6-3. 生活習慣の改善(禁煙・食生活の見直し)
日々健康に気を使い免疫力を高めることもインプラント周囲炎の予防に大切です。免疫力が高いと炎症を防ぐことができます。喫煙している方はなるべく禁煙外来を受診しタバコは辞めた方が良いでしょう。タバコはインプラント以外にも全身に悪い影響があります。それでもどうしても吸いたい方は、定期検診の頻度を高めることをおすすめします。

7.まとめ

インプラント周囲炎は早期発見・予防が重要です。

一方で、インプラント周囲炎は歯周病と同じように痛みが無く経過することが多いので自分ではなかなか気づくことができません。
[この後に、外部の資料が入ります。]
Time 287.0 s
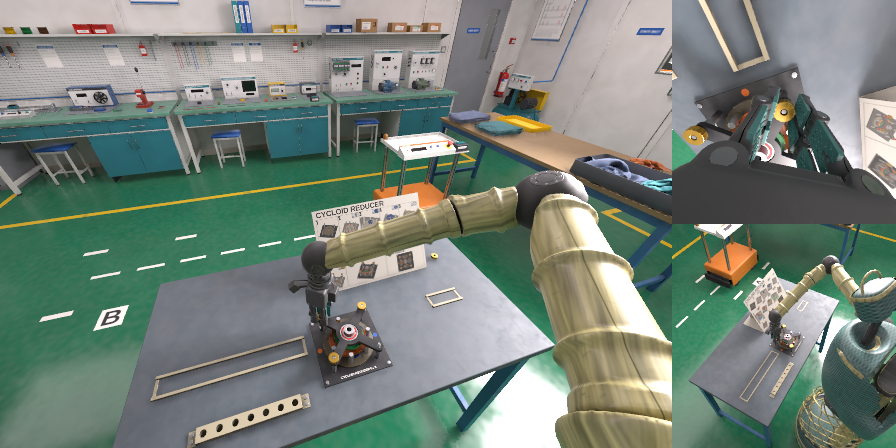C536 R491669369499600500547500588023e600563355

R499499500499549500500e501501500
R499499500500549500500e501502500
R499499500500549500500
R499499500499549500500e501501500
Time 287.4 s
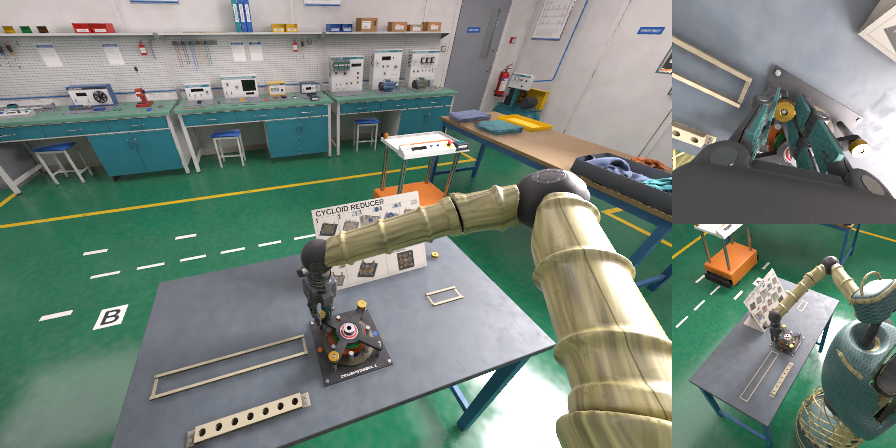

適切なセルフケアが大切なのは言うまでもありませんが、定期検診でチェックしてもらうことで、健康なインプラントを維持していきましょう。違和感があればすぐに歯科医院を受診することが大切です。適切な治療とメインテナンスがあればインプラント周囲炎になることはほとんどありませんので, 実績がある歯科医院でインプラント治療を受けましょう。